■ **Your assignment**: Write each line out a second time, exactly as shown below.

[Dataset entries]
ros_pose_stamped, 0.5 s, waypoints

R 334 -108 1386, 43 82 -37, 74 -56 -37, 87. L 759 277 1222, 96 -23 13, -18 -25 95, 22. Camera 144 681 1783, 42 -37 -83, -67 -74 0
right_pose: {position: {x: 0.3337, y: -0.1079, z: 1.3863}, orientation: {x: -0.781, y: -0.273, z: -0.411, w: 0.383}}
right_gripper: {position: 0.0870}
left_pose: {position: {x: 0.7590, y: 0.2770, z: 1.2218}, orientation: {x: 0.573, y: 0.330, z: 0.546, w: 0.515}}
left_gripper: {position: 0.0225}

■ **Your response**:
ros_pose_stamped, 0.5 s, waypoints

R 334 -108 1386, 43 82 -37, 74 -56 -37, 87. L 759 277 1222, 96 -23 13, -18 -25 95, 22. Camera 144 681 1783, 42 -37 -83, -67 -74 0
right_pose: {position: {x: 0.3337, y: -0.1079, z: 1.3863}, orientation: {x: -0.781, y: -0.273, z: -0.411, w: 0.383}}
right_gripper: {position: 0.0870}
left_pose: {position: {x: 0.7590, y: 0.2770, z: 1.2218}, orientation: {x: 0.573, y: 0.330, z: 0.546, w: 0.515}}
left_gripper: {position: 0.0225}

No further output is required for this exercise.